- Film poster

Chinese name
- Traditional Chinese: 蝶變
- Simplified Chinese: 蝶变
- Literal meaning: Metamorphosis

Standard Mandarin
- Hanyu Pinyin: Dié biàn

Yue: Cantonese
- Jyutping: Dip^{6} bin^{3}
- Directed by: Tsui Hark
- Written by: Lam Chi-ming; Lam Fan;
- Produced by: Ng See-yuen
- Starring: Lau Siu-ming; Michelle Yim; Chang Kuo-chu;
- Cinematography: Fan Gam-yuk
- Edited by: David Wu; Huang Chih-hsiung; ;
- Music by: Joseph Koo; Frankie Chan; ;
- Production company: Seasonal Film Corporation
- Distributed by: Seasonal Film Corporation
- Release date: 20 July 1979;
- Running time: 88 minutes
- Country: Hong Kong
- Language: Cantonese

= The Butterfly Murders =

1979 Hong Kong film by Tsui Hark

The Butterfly Murders (蝶變 (Metamorphosis)) is a 1979 Hong Kong wuxia film directed by Tsui Hark, in his feature directorial debut. It stars Lau Siu-ming, Michelle Yim, and Chang Kuo-chu. The film is known for incorporating elements of murder mystery and gothic horror into the wuxia genre, and is considered an early work of the Hong Kong New Wave film movement.

== Plot ==
The film is narrated from the point of view of Fang Hongye, a scholar who studies peculiar events in the jianghu and records them in his "Hongye's Notebook". In the notebook, he writes about a mysterious "Butterfly Murders" case at the Shen Family Fort. The death of the fort's old master, who was involved in a tomb robbery, was connected to butterflies. Over ten years later, another tomb robber dies in a similar manner, prompting Shen Qing, the fort's current master, to invite Fang Hongye, Tian Feng and Qingyingzi to investigate. Their arrival triggers more butterfly-related murders and the situation escalates when Shen Qing himself also becomes a victim. Shen Qing's wife insists on waiting for another group of three from the "Thunder Quartet" to show up before taking further action.
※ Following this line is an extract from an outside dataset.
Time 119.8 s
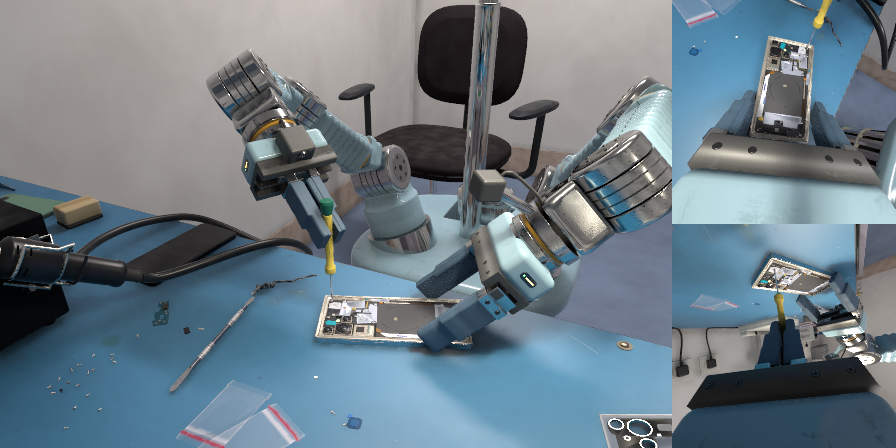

One day, Azhi, a mute servant at the fort, leads Fang Hongye to a secret gunpowder storage room, raising suspicions. When the "Thunder Quartet" trio arrive, Shen Qing's wife is killed by an iron-clad figure. As Fang Hongye and Qingyingzi investigate further, they realise that the iron-clad figure is Shen Qing, whose true identity is Yu Zhen, the apparently deceased fourth member of the "Thunder Quartet".

Six years ago, Yu Zhen had established the Shen Family Fort to secretly develop an alloy for the gun barrel of a powerful weapon. Once his mission was completed, Yu Zhen, in his ambition to dominate the jianghu, orchestrated the "Butterfly Murders" to eliminate his rivals and manipulate Tian Feng into assisting him unwittingly. After Fang Hongye solves the mystery, he leaves the fort, where Yu Zhen, Tian Feng and the others perish together in a final battle which destroys the fort and the weapon.

== Release ==
The film was released theatrically in Hong Kong by Seasonal Film Corporation on 20 July 1979.

=== Home media ===
The film is not widely available on tape or DVD in the West (there is a German and a French DVD release), though there was a Hong Kong release.